Articulation des changements et actions proposés par les participants du processus d’accompagnement au Vietnam pour atteindre le système de surveillance idéal.

CONCLUSION

A cette étape de nos travaux, nous avons donc développé et appliqué au domaine de la surveillance One Health un processus d’accompagnement inspiré de la démarche ComMod habituellement utilisée dans la gestion des ressources renouvelables. La figure 24 offre un résumé de l’approche méthodologique et des résultats qu’elle a permis de générer.

Figure 24. Résumé du cadre méthodologique du processus d’accompagnement développé et des résultats obtenus.

Le cadre méthodologique développé et présenté dans cette partie s’articule ainsi autour de

quatre grandes étapes essentielles : la définition de la problématique, la caractérisation de la situation actuelle, la définition de la situation idéale, l’identification des changements pour atteindre la situation idéale. En revanche, la manière dont les étapes sont abordées, articulées entre elles et facilitées sera très dépendante du contexte et de l’information partagée par les acteurs au cours du

processus. Ainsi, les « porteurs » du processus doivent savoir faire preuve d’adaptabilité et

d’innovation d’un atelier à l’autre, et parfois même au sein d’un même atelier. Si des discussions autour de certains points prennent plus de temps que prévu mais produisent de la connaissance et du lien entre les acteurs, il est conseillé de ne pas les stopper quitte à reporter certaines activités prévues à l’atelier suivant ou sous forme de questionnaire en ligne dont les résultats seront restitués et validés à l’atelier suivant. L’approche proposée doit donc être vue comme une méthode adaptative et itérative qui se construit en cours de processus en s’adaptant à la connaissance partagée par les participants. Le facilitateur est donc bien dans une posture d’accompagnateur de la production de connaissance et de solutions collectives (Duboz et al., 2018).

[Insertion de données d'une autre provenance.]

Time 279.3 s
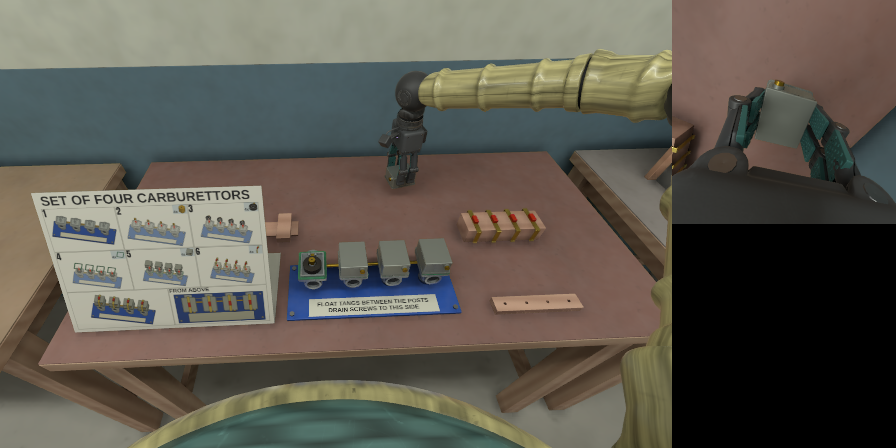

A la suite du processus d’accompagnement, une évaluation de la collaboration peut être envisagée pour vérifier si les modalités organisationnelles et fonctionnelles identifiées par les

participants pendant le processus d’accompagnement ont été appliquées et sont appropriées et fonctionnelles pour répondre à l’objectif du système de surveillance optimal souhaité.